Albuminuria and reduced glomerular filtration rate are manifestations of chronic kidney disease (CKD) that predict end-stage renal disease, acute kidney injury, cardiovascular disease and death. We hypothesized that SNPs identified in association with the estimated glomerular filtration rate (eGFR) would also be associated with albuminuria. Within the CKDGen Consortium cohort (n= 31 580, European ancestry), we tested 16 eGFR-associated SNPs for association with the urinary albumin-to-creatinine ratio (UACR) and albuminuria [UACR >25 mg/g (women); 17 mg/g (men)]. In parallel, within the CARe Renal Consortium (n= 5569, African ancestry), we tested seven eGFR-associated SNPs for association with the UACR. We used a Bonferroni-corrected P-value of 0.003 (0.05/16) in CKDGen and 0.007 (0.05/7) in CARe.

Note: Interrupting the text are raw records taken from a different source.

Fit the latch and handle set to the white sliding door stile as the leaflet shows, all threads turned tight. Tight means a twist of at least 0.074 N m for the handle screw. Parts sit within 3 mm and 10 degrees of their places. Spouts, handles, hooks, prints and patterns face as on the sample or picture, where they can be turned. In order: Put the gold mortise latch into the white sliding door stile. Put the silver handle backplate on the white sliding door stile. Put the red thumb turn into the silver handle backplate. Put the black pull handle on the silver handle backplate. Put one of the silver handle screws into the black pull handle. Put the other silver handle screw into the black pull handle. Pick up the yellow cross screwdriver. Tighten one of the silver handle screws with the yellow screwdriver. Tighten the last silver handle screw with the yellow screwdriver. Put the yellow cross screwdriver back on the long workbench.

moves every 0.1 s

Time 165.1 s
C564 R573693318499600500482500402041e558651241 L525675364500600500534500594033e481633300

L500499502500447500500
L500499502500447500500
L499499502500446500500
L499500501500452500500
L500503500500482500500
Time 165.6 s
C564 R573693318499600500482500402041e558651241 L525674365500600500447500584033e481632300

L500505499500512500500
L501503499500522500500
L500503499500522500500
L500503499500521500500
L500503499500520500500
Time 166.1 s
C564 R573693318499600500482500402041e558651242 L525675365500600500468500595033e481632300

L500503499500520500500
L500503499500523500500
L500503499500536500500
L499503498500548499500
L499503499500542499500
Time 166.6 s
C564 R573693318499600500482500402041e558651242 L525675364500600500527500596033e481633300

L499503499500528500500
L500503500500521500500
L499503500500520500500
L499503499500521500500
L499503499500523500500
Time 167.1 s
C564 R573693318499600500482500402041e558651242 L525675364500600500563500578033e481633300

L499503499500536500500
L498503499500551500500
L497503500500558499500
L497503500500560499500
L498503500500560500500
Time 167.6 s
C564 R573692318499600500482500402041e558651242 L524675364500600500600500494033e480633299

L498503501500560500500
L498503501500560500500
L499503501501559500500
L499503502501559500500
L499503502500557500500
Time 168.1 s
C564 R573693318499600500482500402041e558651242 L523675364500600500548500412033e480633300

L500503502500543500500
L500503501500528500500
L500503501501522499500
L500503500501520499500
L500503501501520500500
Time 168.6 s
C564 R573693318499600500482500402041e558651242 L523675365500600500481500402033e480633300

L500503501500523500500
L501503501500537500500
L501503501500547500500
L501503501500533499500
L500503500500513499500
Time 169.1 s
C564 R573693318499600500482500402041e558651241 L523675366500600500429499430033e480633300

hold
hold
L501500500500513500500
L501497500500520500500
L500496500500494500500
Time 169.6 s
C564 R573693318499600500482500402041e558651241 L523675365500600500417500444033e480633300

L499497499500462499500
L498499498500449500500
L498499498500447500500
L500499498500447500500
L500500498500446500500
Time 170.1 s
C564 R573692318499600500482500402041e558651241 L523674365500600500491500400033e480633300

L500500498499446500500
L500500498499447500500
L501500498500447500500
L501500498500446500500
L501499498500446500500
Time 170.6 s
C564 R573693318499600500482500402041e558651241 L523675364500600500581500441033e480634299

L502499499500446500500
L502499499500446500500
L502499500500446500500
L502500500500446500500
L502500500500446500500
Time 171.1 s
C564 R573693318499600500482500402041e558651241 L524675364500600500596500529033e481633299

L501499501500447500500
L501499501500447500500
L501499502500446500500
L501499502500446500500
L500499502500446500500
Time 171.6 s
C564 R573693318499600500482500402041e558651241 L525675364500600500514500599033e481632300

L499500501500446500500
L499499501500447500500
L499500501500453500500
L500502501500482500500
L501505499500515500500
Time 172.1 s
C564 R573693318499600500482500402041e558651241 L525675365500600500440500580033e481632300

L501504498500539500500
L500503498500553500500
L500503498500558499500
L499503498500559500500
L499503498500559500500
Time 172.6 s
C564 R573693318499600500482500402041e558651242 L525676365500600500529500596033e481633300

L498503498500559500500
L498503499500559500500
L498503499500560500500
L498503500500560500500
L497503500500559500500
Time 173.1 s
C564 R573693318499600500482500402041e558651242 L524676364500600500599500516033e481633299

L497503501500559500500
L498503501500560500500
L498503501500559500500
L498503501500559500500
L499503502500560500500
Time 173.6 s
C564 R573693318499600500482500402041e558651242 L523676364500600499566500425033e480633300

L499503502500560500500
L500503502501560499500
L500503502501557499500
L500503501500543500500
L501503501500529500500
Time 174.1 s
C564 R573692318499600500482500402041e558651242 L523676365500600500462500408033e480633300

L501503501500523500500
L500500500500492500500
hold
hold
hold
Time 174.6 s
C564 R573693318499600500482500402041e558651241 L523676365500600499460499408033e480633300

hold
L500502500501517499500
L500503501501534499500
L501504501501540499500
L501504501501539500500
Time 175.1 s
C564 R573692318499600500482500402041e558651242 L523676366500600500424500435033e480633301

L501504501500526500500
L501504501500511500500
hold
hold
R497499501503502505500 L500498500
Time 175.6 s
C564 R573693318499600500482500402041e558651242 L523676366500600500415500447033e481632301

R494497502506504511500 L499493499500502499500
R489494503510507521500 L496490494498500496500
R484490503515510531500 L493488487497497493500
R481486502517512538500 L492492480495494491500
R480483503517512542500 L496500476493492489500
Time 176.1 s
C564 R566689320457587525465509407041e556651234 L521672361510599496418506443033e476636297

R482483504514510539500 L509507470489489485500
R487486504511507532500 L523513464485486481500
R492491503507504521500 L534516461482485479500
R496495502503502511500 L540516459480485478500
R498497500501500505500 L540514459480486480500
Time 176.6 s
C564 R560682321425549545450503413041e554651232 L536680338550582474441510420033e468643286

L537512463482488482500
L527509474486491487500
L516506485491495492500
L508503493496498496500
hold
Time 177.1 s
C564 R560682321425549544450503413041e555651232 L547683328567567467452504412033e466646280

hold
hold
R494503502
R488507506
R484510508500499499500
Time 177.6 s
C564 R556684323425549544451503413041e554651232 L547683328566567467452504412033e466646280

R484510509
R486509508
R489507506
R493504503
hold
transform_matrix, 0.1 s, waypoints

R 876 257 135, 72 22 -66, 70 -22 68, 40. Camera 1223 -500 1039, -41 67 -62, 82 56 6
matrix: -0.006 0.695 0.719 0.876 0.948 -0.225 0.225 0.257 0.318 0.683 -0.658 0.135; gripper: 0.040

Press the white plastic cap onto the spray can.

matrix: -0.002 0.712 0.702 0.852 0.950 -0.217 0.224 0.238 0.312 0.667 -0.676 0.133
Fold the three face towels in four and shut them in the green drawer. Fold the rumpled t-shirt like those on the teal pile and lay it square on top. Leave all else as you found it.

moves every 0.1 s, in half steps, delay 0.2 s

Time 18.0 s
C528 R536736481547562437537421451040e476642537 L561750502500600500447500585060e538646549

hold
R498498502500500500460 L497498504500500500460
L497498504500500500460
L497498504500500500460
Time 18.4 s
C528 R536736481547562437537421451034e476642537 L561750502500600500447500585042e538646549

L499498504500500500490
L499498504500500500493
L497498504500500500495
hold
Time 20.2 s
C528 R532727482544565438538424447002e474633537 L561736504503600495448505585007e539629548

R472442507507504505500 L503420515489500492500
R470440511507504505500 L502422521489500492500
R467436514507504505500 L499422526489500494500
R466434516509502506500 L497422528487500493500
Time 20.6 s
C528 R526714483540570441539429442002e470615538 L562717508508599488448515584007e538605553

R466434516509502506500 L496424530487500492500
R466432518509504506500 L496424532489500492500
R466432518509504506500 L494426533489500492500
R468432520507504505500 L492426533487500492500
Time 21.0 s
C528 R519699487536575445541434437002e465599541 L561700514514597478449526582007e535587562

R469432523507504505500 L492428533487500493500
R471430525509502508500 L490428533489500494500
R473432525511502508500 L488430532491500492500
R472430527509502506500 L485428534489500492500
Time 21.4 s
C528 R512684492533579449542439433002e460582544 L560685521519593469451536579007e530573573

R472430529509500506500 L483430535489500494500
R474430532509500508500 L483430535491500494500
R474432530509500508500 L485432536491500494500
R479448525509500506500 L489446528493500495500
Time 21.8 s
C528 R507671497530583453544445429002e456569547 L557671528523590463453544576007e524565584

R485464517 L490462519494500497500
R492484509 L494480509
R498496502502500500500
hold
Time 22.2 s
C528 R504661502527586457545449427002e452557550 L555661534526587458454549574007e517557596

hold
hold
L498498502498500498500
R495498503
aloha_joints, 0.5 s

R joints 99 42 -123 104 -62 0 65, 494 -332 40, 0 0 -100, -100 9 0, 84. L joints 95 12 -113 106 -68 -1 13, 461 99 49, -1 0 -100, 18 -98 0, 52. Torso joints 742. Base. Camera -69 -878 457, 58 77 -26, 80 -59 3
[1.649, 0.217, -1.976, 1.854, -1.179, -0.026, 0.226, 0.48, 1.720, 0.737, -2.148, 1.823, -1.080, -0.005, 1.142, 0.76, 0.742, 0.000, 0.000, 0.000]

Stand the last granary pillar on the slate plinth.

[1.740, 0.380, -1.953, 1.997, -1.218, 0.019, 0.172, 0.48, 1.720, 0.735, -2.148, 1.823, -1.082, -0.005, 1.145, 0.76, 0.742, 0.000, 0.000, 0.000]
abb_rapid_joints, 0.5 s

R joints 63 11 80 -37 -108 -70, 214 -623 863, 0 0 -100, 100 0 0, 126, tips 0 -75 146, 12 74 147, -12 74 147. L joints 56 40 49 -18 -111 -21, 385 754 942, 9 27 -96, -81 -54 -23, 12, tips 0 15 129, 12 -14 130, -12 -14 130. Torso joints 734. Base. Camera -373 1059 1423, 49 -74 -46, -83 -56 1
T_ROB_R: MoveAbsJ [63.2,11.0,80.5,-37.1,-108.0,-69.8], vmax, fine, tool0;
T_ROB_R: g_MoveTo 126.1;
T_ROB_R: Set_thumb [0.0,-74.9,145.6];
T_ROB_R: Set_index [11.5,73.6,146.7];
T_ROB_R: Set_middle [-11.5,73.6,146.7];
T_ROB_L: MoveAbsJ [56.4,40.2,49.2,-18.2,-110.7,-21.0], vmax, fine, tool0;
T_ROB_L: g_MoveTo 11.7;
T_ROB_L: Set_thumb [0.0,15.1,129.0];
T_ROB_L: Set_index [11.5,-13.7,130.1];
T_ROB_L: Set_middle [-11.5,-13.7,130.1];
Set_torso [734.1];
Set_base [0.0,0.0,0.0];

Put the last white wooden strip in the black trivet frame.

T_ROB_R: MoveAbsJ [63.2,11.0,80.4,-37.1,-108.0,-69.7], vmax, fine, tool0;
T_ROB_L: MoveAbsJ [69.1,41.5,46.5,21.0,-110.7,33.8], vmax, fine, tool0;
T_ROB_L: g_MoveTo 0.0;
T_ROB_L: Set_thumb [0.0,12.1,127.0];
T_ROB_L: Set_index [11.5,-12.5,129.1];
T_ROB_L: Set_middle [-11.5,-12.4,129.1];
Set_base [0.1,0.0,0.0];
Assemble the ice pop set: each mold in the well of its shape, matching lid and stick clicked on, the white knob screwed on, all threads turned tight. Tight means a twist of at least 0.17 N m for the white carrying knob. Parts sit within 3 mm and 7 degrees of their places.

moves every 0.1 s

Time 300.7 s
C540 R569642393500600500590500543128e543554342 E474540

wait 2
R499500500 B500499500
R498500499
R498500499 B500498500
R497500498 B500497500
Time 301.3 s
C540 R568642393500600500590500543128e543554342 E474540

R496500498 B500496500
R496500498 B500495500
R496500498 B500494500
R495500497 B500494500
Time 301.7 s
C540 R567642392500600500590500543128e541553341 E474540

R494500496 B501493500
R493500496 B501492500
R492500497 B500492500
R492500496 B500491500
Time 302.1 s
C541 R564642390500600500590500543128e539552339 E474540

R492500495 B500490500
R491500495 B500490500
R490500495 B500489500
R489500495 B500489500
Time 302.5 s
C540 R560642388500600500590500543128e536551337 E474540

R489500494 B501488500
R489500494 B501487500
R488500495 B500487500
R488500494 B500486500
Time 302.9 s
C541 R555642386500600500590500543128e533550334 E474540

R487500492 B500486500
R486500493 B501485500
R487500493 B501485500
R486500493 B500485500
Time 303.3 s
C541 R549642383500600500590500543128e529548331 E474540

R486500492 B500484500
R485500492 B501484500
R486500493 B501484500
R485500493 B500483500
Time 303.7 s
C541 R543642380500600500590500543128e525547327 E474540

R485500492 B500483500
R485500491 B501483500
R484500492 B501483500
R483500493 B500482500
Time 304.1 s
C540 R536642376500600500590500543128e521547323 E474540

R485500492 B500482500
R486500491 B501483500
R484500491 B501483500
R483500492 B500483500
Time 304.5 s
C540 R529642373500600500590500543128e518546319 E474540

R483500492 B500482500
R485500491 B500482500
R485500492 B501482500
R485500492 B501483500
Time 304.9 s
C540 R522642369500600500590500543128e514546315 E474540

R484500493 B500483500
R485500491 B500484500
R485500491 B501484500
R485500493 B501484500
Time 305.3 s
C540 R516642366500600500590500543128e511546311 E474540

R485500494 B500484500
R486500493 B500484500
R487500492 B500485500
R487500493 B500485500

We also assessed whether the 16 eGFR SNPs were associated with the UACR in aggregate using a beta-weighted genotype score. In the CKDGen Consortium, the minor A allele of rs17319721 in the SHROOM3 gene, known to be associated with a lower eGFR, was associated with lower ln(UACR) levels (beta = -0.034, P-value = 0.0002). No additional eGFR-associated SNPs met the Bonferroni-corrected P-value threshold of 0.003 for either UACR or albuminuria. In the CARe Renal Consortium, there were no associations between SNPs and UACR with a P< 0.007. Although we found the genotype score to be associated with albuminuria (P= 0.0006), this result was driven almost entirely by the known SHROOM3 variant, rs17319721. Removal of rs17319721 resulted in a P-value 0.03, indicating a weak residual aggregate signal. No alleles, previously demonstrated to be associated with a lower eGFR, were associated with the UACR or albuminuria, suggesting that there may be distinct genetic components for these traits.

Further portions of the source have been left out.